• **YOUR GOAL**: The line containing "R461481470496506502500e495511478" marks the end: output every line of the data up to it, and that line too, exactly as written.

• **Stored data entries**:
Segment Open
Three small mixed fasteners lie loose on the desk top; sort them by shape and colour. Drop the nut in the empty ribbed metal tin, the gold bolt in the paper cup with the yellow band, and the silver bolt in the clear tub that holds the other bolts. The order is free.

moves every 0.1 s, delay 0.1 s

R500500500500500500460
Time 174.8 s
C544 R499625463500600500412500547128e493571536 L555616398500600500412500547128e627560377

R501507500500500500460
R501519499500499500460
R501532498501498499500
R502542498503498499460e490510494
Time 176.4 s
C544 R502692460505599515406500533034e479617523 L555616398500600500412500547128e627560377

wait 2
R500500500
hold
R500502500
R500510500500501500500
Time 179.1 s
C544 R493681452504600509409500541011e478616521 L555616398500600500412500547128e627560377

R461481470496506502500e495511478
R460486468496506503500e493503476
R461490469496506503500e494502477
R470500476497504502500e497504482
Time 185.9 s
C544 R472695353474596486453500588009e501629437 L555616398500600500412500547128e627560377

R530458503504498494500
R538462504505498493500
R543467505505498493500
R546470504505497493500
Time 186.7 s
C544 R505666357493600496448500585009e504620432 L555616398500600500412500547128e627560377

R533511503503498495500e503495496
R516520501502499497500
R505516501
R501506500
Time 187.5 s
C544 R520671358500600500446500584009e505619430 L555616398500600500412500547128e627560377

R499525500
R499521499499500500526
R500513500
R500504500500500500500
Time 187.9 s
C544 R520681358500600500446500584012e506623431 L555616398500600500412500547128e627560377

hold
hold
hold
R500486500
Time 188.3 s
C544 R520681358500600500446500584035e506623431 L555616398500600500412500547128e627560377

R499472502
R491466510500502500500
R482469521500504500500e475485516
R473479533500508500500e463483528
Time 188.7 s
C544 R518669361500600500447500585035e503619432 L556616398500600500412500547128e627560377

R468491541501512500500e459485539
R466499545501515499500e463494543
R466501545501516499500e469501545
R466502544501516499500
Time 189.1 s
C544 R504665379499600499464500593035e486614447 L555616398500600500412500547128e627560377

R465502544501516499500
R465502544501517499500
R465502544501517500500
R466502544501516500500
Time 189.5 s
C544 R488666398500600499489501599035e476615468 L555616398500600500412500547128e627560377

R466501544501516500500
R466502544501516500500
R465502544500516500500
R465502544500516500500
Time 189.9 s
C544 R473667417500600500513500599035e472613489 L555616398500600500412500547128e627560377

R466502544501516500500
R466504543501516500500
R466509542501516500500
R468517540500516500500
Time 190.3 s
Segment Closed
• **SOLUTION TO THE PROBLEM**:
Three small mixed fasteners lie loose on the desk top; sort them by shape and colour. Drop the nut in the empty ribbed metal tin, the gold bolt in the paper cup with the yellow band, and the silver bolt in the clear tub that holds the other bolts. The order is free.

moves every 0.1 s, delay 0.1 s

R500500500500500500460
Time 174.8 s
C544 R499625463500600500412500547128e493571536 L555616398500600500412500547128e627560377

R501507500500500500460
R501519499500499500460
R501532498501498499500
R502542498503498499460e490510494
Time 176.4 s
C544 R502692460505599515406500533034e479617523 L555616398500600500412500547128e627560377

wait 2
R500500500
hold
R500502500
R500510500500501500500
Time 179.1 s
C544 R493681452504600509409500541011e478616521 L555616398500600500412500547128e627560377

R461481470496506502500e495511478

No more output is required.